このファンドは次の2種類からなり、都道府県の状況に応じて組成されています。
- 地域中小企業応援ファンド
- 農商工連携型地域中小企業応援ファンド
地域中小企業応援ファンドの概要と対象者
地域中小企業応援ファンドは、企業の商品開発や需要開拓などの支援を目的に、各都道府県で中小企業を助成金によって支援しています。助成金の対象は、中小企業者や創業者、NPO法人などです。創業に重点を置いたファンドもあります。
具体的な支援対象者や支援対象分野、助成金の上限額や助成期間はファンドによってさまざまです。助成額が高く、複数年にわたって助成を受けられるものもありますので、まずは自治体に地域中小企業応援ファンドがないか確認してみると良いでしょう。
地域中小企業応援ファンドの一覧は以下中小機構のサイトより確認できます。
地域中小企業応援ファンドの申請方法
地域中小企業応援ファンド(スタート・アップ応援型)への申請手続きについては、それぞれの都道府県のサイトなどで確認しましょう。
例えば「山梨みらいファンド」は、募集期間内に申請書と必要書類を事務局に提出し、審査委員会においてプレゼンを元に審査し、採択を決定するフローとなっています。募集期間に注意しましょう。
【助成金】雇用調整助成金
雇用調整助成金は、景気の変動、産業構造の変化などの経済的な理由で事業活動が縮小された事業主に対し、雇用維持を図るための休業や教育訓練等に要した費用を助成する制度です。
2025年度助成の内容
2024年4月に変更された「教育訓練実施率」による助成率の区分が2025年も継続されます。一定の要件を満たす雇用保険の適用事業主は、負担した賃金に次の助成率を乗じた額が受給でき、教育訓練を行った場合は加算があります。
- 中小企業:助成率 2/3
- 大企業:助成率 1/2
なお、累計の支給日数が30日に達した期間においては助成率が変わります。
当助成金では、一定期間の売上高が10%以上減少するなどの要件のほか、雇用調整(休業・教育訓練・出向)の実施について「事前に」労使間で協定し、雇用調整を実施したこと等が支給要件となっています。
参考:雇用調整助成金 |厚生労働省、「雇用調整助成金 ガイドブック」
雇用調整助成金の申請方法
新たに雇用調整助成金を申請するには、まず休業や教育訓練、出向などの雇用調整の具体的な計画(休業、教育訓練、出向)を立て、労使協定を締結します。
次に雇用調整を開始する前日までに「計画届」を都道府県労働局またはハローワークへ提出します。
その後、実際に雇用調整を実施し、休業手当や教育訓練の実施状況などを証明する必要書類を準備して、支給対象期間の末日の翌日から2か月以内に「支給申請書」とともに管轄の労働局またはハローワークへ提出します。

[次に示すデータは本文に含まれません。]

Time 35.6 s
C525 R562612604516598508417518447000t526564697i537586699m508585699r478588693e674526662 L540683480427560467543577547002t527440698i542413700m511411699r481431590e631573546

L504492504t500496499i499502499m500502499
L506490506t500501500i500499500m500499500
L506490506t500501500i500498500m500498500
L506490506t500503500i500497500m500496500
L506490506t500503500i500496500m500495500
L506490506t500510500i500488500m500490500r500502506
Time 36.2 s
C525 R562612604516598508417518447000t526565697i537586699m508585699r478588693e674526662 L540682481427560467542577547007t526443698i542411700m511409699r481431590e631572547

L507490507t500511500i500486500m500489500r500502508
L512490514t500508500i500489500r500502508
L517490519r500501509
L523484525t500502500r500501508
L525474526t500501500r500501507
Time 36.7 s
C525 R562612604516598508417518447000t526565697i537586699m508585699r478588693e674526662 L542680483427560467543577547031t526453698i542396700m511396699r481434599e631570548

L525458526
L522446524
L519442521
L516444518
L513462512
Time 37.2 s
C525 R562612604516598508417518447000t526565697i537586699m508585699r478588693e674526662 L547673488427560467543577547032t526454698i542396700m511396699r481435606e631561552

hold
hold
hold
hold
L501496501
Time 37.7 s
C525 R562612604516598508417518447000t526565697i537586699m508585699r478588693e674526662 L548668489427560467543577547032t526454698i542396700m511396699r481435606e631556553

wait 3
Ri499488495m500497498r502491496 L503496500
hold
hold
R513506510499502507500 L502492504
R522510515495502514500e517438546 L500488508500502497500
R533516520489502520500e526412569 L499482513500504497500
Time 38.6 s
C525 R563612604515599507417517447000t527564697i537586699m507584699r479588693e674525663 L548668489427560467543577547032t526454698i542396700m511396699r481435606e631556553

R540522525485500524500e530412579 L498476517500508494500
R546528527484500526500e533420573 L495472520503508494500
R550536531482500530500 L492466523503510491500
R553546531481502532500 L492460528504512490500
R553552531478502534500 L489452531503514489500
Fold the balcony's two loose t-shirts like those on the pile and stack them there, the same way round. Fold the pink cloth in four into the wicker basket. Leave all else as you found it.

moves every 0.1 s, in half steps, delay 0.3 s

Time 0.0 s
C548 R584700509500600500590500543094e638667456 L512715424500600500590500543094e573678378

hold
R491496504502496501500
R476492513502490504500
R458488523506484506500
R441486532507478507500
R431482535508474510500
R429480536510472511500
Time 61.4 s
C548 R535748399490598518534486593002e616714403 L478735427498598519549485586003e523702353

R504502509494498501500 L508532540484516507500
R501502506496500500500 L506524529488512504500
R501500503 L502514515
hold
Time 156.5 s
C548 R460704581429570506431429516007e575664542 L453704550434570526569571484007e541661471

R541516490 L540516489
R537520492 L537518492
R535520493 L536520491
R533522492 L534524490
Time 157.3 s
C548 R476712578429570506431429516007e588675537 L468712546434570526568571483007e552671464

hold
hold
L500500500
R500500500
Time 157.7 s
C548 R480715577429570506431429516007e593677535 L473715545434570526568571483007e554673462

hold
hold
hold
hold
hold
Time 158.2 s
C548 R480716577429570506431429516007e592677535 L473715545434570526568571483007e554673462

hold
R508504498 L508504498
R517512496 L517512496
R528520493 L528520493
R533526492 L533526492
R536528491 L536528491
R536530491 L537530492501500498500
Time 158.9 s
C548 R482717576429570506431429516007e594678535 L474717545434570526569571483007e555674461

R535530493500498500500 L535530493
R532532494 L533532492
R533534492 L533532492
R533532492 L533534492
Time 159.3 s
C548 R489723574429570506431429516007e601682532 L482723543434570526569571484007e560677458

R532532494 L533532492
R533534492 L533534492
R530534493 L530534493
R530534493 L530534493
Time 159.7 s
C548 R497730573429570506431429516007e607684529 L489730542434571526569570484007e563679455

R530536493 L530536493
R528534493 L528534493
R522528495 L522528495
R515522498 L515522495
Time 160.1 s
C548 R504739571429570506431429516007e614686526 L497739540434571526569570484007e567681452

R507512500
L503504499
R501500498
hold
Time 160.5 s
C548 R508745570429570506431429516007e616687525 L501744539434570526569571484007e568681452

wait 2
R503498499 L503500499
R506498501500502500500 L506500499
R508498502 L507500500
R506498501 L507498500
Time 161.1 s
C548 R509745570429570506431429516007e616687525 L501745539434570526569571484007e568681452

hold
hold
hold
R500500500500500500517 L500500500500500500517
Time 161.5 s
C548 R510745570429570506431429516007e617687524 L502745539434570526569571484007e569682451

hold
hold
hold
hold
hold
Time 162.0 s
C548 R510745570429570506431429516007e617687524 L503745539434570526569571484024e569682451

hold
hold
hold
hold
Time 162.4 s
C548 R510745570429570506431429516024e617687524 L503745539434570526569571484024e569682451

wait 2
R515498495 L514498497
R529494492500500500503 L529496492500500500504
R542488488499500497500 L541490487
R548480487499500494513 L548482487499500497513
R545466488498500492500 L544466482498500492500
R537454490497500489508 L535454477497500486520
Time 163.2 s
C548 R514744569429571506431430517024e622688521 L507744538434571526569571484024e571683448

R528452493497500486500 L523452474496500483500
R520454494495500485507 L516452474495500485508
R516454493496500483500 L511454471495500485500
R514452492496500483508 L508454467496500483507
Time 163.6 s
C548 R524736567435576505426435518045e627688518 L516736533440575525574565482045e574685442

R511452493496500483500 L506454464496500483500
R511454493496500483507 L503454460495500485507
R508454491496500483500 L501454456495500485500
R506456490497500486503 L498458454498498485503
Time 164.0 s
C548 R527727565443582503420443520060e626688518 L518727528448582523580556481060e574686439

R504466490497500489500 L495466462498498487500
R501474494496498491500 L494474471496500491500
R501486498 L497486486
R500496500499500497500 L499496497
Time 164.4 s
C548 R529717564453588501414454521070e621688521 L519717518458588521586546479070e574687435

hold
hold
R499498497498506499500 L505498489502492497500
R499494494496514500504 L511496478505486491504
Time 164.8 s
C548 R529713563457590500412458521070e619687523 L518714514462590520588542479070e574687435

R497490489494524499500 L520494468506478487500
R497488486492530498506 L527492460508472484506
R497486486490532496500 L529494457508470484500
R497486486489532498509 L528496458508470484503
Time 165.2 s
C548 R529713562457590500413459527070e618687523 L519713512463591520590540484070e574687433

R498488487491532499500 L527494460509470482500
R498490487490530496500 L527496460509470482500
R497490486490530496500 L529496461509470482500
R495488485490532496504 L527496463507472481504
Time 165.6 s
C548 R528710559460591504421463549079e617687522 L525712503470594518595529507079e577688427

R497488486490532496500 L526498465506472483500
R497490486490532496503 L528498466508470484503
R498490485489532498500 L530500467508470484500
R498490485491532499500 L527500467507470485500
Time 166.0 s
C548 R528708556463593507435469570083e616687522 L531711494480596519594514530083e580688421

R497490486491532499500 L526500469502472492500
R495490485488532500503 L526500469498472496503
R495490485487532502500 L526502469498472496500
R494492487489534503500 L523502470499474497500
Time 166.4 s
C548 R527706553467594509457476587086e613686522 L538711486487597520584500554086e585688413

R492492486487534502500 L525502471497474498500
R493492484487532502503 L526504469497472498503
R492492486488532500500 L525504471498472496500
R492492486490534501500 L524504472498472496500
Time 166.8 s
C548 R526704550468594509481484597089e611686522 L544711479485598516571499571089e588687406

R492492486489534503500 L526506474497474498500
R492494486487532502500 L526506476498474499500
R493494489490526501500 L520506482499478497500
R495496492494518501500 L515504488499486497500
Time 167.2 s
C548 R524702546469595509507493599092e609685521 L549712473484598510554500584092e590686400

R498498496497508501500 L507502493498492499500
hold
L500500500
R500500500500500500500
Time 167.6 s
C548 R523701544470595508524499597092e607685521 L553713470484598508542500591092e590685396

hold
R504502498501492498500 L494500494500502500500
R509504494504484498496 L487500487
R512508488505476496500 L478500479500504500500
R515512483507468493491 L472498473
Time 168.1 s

最終的に、審査を経て支給が決定すれば指定口座に助成金が振り込まれます。
【助成金】働き方改革推進支援助成金
働き方改革推進支援助成金は、中小企業が労働時間短縮及び年次有給休暇の取得促進、生産性向上などを目指し、「働きやすい職場」の環境整備にあたり、費用の一部を国が助成する制度です。当助成金は次のようなコースに分かれ、助成額の上限はコースによって異なるものの、対象となった経費等相当額が助成されます。
- 業種別課題対応コース
- 労働時間短縮・年休促進支援コース
- 勤務間インターバル導入コース
- 団体推進コース
それぞれのうち、どの支給対象となるのかをよくご確認ください。
参考:労働時間等の設定の改善(働き方改革推進支援助成金ご参照) |厚生労働省
働き方改革推進支援助成金の申請方法
働き方改革推進支援助成金には上記4つのコースがありますが、これらに共通する申請の流れについて解説します。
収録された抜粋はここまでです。